The Netflix 90-minute investigative documentary tries to solve the cryptographic mystery that many people are still trying to figure out today. The crypto swindler film depicts Cotten as a geeky, upbeat, likable CEO immersed in Bitcoin and passionate about technology.

According to the documentary, Cotten invested his money in islands, automobiles, and real estate during the cryptocurrency mania of 2017. He also spent time traveling around the world while running his exchange.

However, in 2018, Bitcoin plummeted, and investors rushed to withdraw their money but could not do so. He claimed that bankers did not trust crypto exchanges and had frozen his account due to the delay. In January 2019, Cotten’s wife, Jennifer Robertson, revealed that he had died in December. The exchange was shortly after entirely disabled.

While the investive documentary is entertaining and does not require any crypto experience to understand, many in the crypto community who have closely followed the story or got hurt by the collapse of the exchange found it particularly satisfying.

What is the truth? Is the crypto swindler still alive?

The problem with conspiracy theories is that they quickly tend to grow out of control and aren’t on the most up-to-date evidence. To this day, some investors are unconvinced that crypto swindler is truly dead. Most investors and viewers believe the crypto swindler faked his death and absconded with millions of dollars worth of client funds.

True crime aficionados are ravenous for con artists, fraudsters, and multi-million dollar cons.
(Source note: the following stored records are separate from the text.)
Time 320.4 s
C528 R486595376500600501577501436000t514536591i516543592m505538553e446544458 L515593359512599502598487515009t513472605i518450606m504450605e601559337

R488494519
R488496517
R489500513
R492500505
Following in the footsteps of Bad Vegan, Inventing Ana, and The Tinder Swindler, they can’t get enough of swindlers and scams that defraud millions.

Following the debut of The Tinder Swindler, Simon Leviev, better known as the Tinder Swindler, revealed that he amassed his fortune through Bitcoin. According to Leviev, he acquired Bitcoins in 2011 when they were worth nothing.
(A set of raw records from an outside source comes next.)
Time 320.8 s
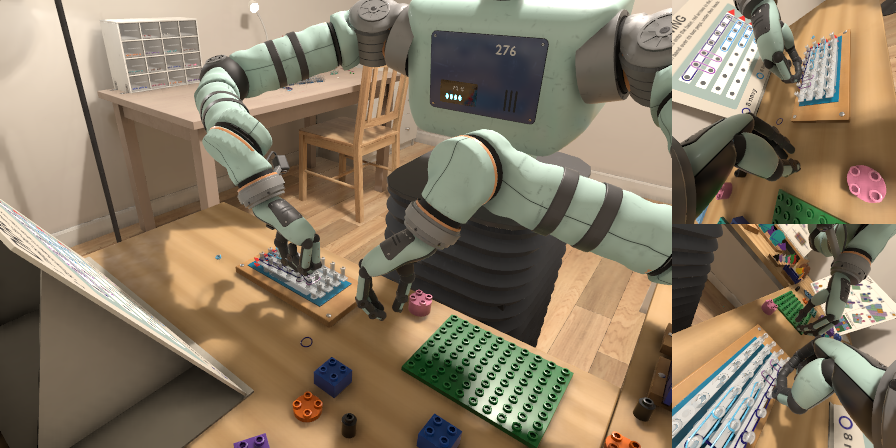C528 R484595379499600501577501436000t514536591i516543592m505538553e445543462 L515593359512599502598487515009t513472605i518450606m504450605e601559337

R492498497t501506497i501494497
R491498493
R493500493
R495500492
In January 2019, Ontario’s largest cryptocurrency exchange, co-founded by Cotten in 2013, QuadrigaCX, was shut down. In April 2019, the exchange filed for bankruptcy with CA$215 million ($172 million) in debts and only CA$28 million ($22 million) in assets, as reported by The Ottawa Citizen.
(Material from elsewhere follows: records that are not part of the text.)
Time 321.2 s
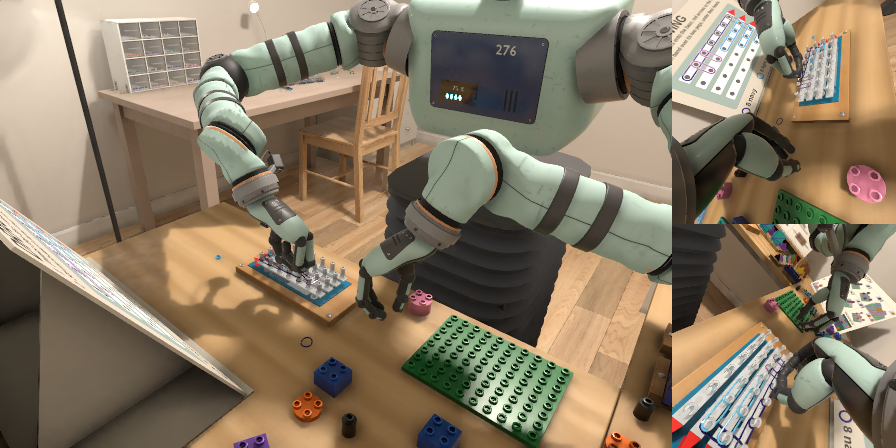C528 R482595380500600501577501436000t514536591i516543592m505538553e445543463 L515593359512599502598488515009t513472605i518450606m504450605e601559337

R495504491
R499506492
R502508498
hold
Earlier this year, Cryptopolitan reported that the chief financial officer of Wonderland, who goes by the name OxSifu on Twitter, was identified as Michael Patryn. Michael is an ex-convict and co-founder of bankrupt Canadian crypto exchange QuadrigaCX. Are there a lot of crypto scams surrounding the QuadrigaCX? Are both of its founder’s crypto swindlers? Is it just bad luck, or is it something more sinister? The rumors never cease.